- Decades:: 2000s; 2010s; 2020s;
- See also:: Other events of 2023; Timeline of Croatian history;

= 2023 in Croatia =

Events in the year 2023 in Croatia.

== Incumbents ==
- President: Zoran Milanović
- Prime Minister: Andrej Plenković

== Events ==
=== January ===
- 1 January – Croatia adopted the euro and became the 20th member state of the eurozone. This was the first enlargement of the monetary union since Lithuania's entry in 2015. Croatia also joined the Schengen Area and became its 27th member.
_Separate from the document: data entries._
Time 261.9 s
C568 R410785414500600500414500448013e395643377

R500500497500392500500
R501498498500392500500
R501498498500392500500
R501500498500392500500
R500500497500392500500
This was the first enlargement of the Schengen Area since Liechtenstein's entry in 2011.

== Deaths ==
=== January ===
- 1 January – Ferdinand Zovko, bariton and university professor (b. 1943).
- 2 January
  - Zvonimir Iveković, athlete (b. 1935).
  - Ivka Dabetić, actress (b. 1936).
- 3 January – Mirko Zelić, academic and scientist (b. 1936).
- 5 January – Željko Kućan, academic and biochemist (b. 1934).
- 8 January – Martin Semenčić, sound designer and film editor (b. 1980).
- 10 January – Fabijan Lovrić, poet (b. 1953).
- 16 January – Miro Glavurtić, painter, writer and mystic (b. 1932).